In this post, I’m playing with releasing a subset of libraries from a Maven monorepo.

Nothing simpler that a git repo that contains just one Maven project without Maven modules. Everything is simple: versioning, releasing, creating the automatic CI/CD pipeline… until the time when the second project comes.

If the second project is totally unrelated to the first one, you might as well create a second git repository. Arguably, some copy pasting will be annoying, e.g. copy pasting the CI/CD pipeline, setting up again the credentials required to authenticate against the remote Maven repository. But it’s not the end of the world. Maybe with some tooling, you can even coordinate things like upgrading common non-functional stuff like checkstyle.

On the other hand, if the second project depends on the first one, things are a bit more difficult. The change cycle is longer. You need to first implement the change on the first project, publish it to the Maven repository, consume it on the second project. If a mistake was made, you need to make a patch release on the first project.
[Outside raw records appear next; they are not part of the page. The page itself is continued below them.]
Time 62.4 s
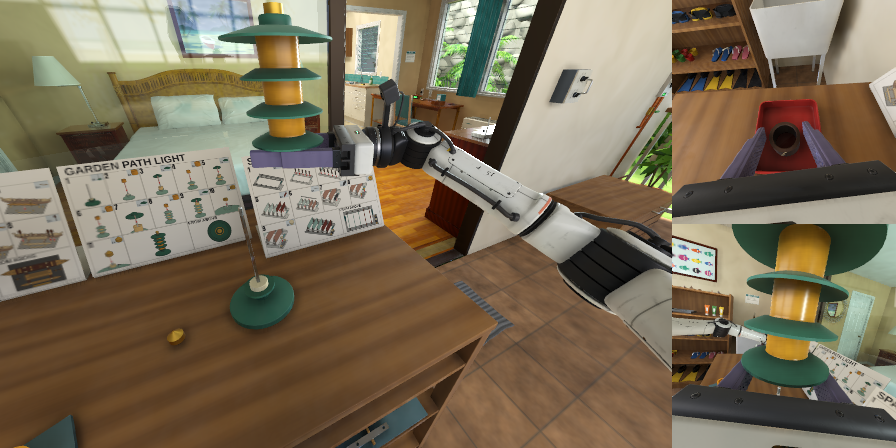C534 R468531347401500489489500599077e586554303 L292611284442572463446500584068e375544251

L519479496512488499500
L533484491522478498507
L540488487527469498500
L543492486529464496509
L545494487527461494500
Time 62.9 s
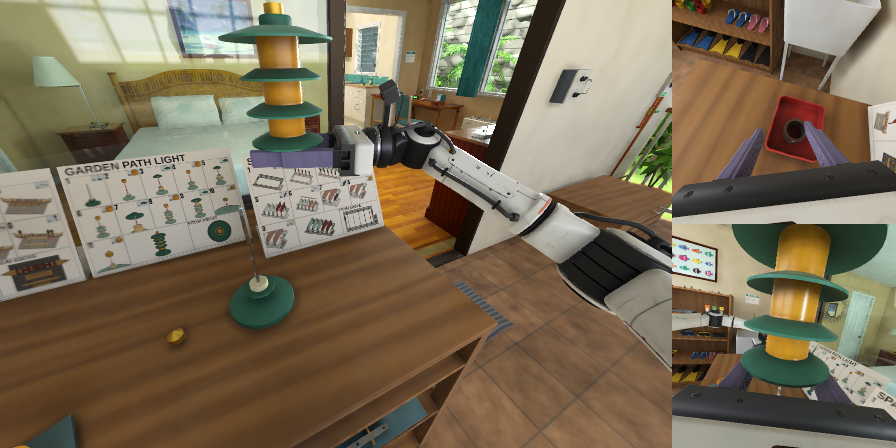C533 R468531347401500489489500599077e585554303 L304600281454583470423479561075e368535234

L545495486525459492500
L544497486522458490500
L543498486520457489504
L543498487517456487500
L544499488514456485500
There’s more ceremony.

A monorepo starts to sound like a better solution. Setup one and only one git repository where all your Maven projects live, under a common parent Maven project. Life is good again, all source code is at your fingertips and you can change multiple libraries in a single commit.

But then you need to publish your libraries to a remote Maven repository (because they’re so awesome). And now versioning becomes a bit more complicated.

Let’s see what happens if we use the maven release plugin. Preparing the release with mvn release:prepare will do the following:

  • interactively ask for the next release version for each library
  • interactively ask for the next snapshot version for each library
  • interactively ask for the git tag
  • create a commit with the release versions and tag it
  • create a follow-up commit setting the snapshot versions

Performing the release with mvn release:perform will deploy the release versions to the remote Maven repository.

The thing is, this will deploy all of the libraries. If your monorepo contains multiple libraries, which are all related (think of Spring for example, or Jackson), then maybe this is perfect for you. Your libraries all form a logical product, so it makes sense to release them all in one go, even if there haven’t been any changes to some of them. The versioning will probably be simple as well, one version number for everything in the monorepo.

But in a monorepo where libraries are not necessarily related to each other, this doesn’t scale well. You’ll have to answer a lot of questions if you want to have control over the versions. You can also skip the excessive interrogation with -B for batch mode, but then all versions will be automatically chosen (if using SemVer policy, it will bump a minor version).

Deploying all of your libraries, even if they had no changes since their last release, might be confusing to your users, who might be wondering why they need to upgrade at all.

In my search for a better approach, I found two nice links:

The motivation behind the first article is sparse checkouts and git performance when you’re dealing with a huge monorepo that tests the boundaries of git. But the trick we’re using is the same: modify the parent pom file, keeping only a subset of the modules we are interested in.

An interesting detail is that they don’t commit pom.xml files at all into the monorepo, to avoid git noise. They commit pom.xml.template files, which are used to auto-generate pom.xml files based on the desired Maven modules and version numbers.

In my repo, I already have pom.xml files and I didn’t want to remove them for now, but I think the template approach they’re taking is better.

I hacked together some code to automate this (works on my machine), but the principle is the following:

  • Make a backup of the parent pom.xml in case things go wrong
  • Make sure we’re on the default branch and there aren’t any pending changes
  • Create a branch for the release
  • Modify the parent pom.xml, keeping only the modules we want to release
  • Commit the pom.xml
  • Prepare the release with mvn release:prepare. This will create two commits, one with the release versions and one with the next snapshot versions. The first commit will be tagged and the command will push the tag to the remote git repository.
  • Have a CI job pick up the pushed tag from the previous step and deploy to the remote Maven repository. When the job finishes, you have published your Maven artifacts.
  • Modify again the parent pom.xml, putting back all the modules.
  • Because the version of the parent pom.xml has changed, we need to fix that version in all child modules that were previously excluded from the parent pom (you might want to write some tooling for that).
  • Commit the modified pom.xml files, merge the release branch into the default branch and delete it

Bonus: in the era of gofmt, rustfmt, etc, I like formatters that are opinionated and are not configurable. I keep pom.xml files sorted with a Maven plugin:

mvn com.github.ekryd.sortpom:sortpom-maven-plugin:sort \
  -Dsort.createBackupFile=false

How can this be improved further?

  • First of all, dependencies. If a library has changed, it is probably a good idea to automatically publish any libraries that depend on it.
  • Second, I shouldn’t even have to tell it which libraries have changed. It should go through git history, since the previous release, and figure out what paths have changed.
  • Finally, changelog. It should be possible to go over the git history and create a somewhat organized changelog, dividing the changes by affected library.